Local government leaders across the country are fearing defections, after the first councillors quit their parties to join the Independent Group.
Five days ago, Warren Morgan, the Labour councillor and former leader of Brighton & Hove City Council, resigned from the party and became the first known councillor to declare his support for the new Independent Group of MPs. He expressed his support for the group, citing “Brexit, antisemitism and the toxic culture of aggression and bullying within the party and the broader Corbyn-supporting base” as the reasons for his departure.
Since then, he has created his own independent group on the council with fellow councillor Michael Inkpin-Leissner, who left the Labour party two years ago.
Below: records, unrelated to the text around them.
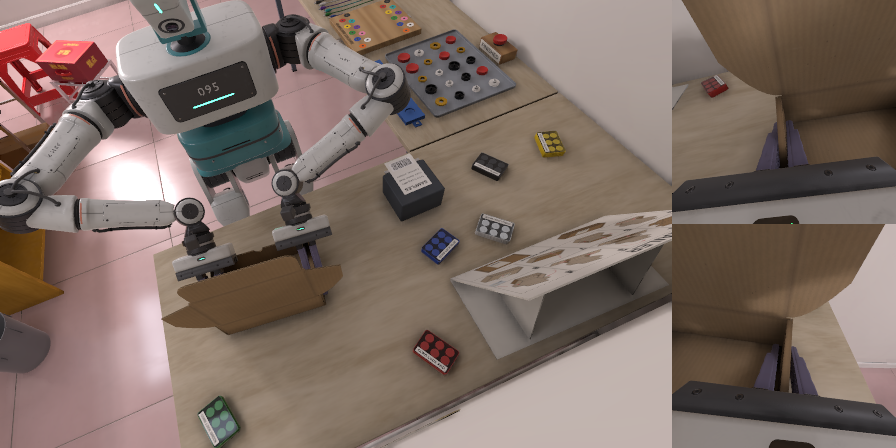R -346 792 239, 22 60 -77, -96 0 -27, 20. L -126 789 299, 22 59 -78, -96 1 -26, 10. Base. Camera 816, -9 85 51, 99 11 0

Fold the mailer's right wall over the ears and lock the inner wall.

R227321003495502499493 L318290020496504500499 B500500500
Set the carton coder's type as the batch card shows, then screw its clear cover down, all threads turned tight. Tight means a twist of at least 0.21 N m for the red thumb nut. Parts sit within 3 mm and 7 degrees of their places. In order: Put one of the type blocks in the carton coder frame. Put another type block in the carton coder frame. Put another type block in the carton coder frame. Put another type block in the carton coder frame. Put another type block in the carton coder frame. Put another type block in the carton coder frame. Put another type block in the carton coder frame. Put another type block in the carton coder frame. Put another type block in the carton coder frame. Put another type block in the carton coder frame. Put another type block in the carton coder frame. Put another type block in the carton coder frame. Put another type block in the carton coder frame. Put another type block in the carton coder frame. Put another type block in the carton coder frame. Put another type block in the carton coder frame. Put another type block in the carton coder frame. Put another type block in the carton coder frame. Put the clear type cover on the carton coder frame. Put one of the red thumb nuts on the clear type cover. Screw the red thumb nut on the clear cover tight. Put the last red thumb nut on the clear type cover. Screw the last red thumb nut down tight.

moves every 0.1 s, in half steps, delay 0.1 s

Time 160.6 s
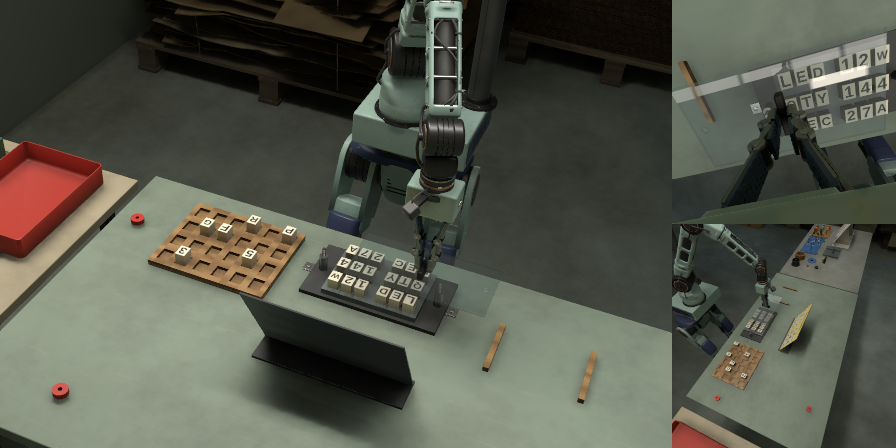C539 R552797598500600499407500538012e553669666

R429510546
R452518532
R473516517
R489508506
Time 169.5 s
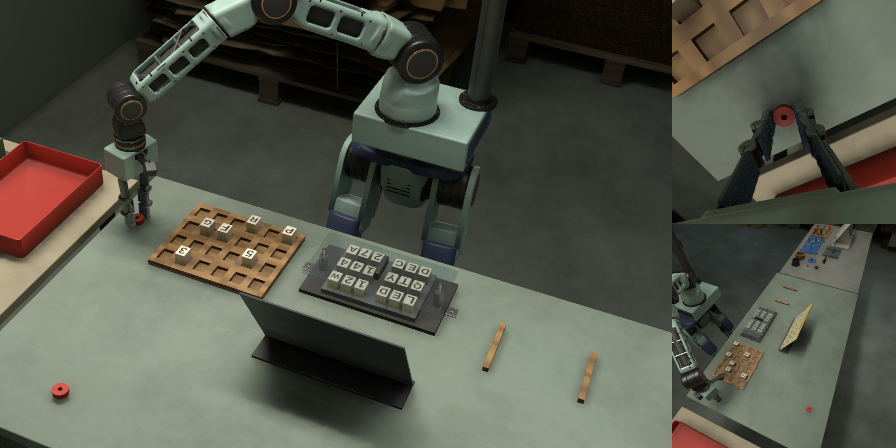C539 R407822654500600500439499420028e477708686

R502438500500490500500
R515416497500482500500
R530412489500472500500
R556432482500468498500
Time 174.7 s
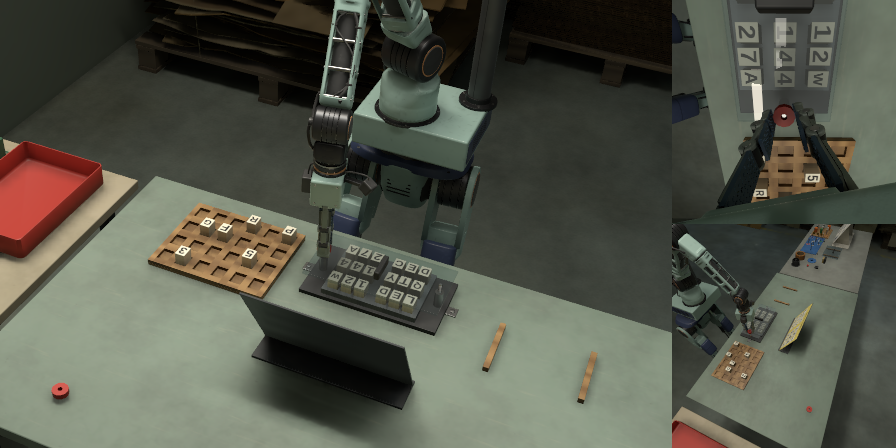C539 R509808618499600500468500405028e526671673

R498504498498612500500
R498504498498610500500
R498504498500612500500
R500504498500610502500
A flurry of further resignations from the Labour party followed, including Bexley councillor Danny Hackett, Barnet councillor Jessica Brayne, Stafford Borough councillor Rowan Draper, and Derby City councillor Dom Anderson, as reported in the Mirror. And ten Labour councillors wrote a joint letter to the Sunday Times at the weekend welcoming the new Independent Group.
Today, councillor Paul Wilson resigned from the Labour party during a meeting of Salford City Council, calling the leadership “fake socialists” and accusing the local constituency party of “brushing anti-Semitism under the carpet”:
“There are those within Salford Labour Party who will, and have said, I’m doing this because I’m a Blairite, or a red Tory. These same people are the ones who voted to sell off the council houses and cut disabled transport whilst I voted against these right-wing policies… I say to these fake socialists it’s time they look at themselves in the mirror and ask themselves who the real socialist is!”
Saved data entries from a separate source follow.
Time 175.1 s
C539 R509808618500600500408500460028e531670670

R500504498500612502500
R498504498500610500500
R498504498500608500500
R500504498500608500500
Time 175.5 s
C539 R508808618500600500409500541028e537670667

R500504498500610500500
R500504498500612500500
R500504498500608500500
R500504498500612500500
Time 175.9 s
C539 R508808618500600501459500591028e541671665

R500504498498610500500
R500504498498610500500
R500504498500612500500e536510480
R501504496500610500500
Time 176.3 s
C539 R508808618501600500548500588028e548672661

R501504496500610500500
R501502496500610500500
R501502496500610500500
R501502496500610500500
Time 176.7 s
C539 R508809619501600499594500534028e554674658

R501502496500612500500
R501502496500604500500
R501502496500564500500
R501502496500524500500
Salford’s mayor Paul Dennett, who campaigned for Corbyn in both leadership elections, cancelled an engagement with the New Statesman this afternoon to deal with the fallout.
Yesterday, Guildford councillor Nils Christiansen left the Conservative party to join the council’s Independent Alliance, which also includes two Tories and one Lib Dem who all resigned last year.
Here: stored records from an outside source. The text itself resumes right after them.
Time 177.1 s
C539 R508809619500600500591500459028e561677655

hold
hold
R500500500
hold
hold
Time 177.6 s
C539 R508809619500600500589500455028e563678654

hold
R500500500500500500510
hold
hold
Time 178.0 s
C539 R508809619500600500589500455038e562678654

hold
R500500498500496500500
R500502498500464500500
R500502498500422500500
It’s unclear how many councillors have resigned, and which of them support the Independent Group. As it’s not a registered political party, they cannot say yet whether they would stand for the Independent Group come the local elections in May.
Many of the ex-Labour councillors’ reasons reflect those of the MP defectors – anti-Semitism on the left, Jeremy Corbyn’s leadership and Brexit.
And, like their parliamentary counterparts, the threat of deselection affects some councillors across parties. Christiansen, for example, had already been deselected, and “centrist” Labour councillors in Brighton have long feared deselection. With the local elections looming, some councillors have little to lose by quitting their parties.
Council leaders fear further departures. While Manchester Labour has benefitted from a fairly distinct identity from the central party, ever since it opposed the Iraq War in 2003, there are still jitters that at least one Labour councillor has met with an Independent Group MP. In Merseyside, where the Corbynite and Momentum wing of the Labour party has a loud presence in local politics, the temptation to leave is even greater.
Why does this matter? For Corbynsceptics, an exodus of Labour councillors from influential Labour-run councils could mean more instances of “Haringey round two”: the “first Corbyn council” that sprung up from deselections, in what was characterised as a “Momentum coup”. Others say dissident voices in local government could be helpful in influencing the leadership, as the Independent Group’s actions seemed to shape Labour’s Brexit policy this week.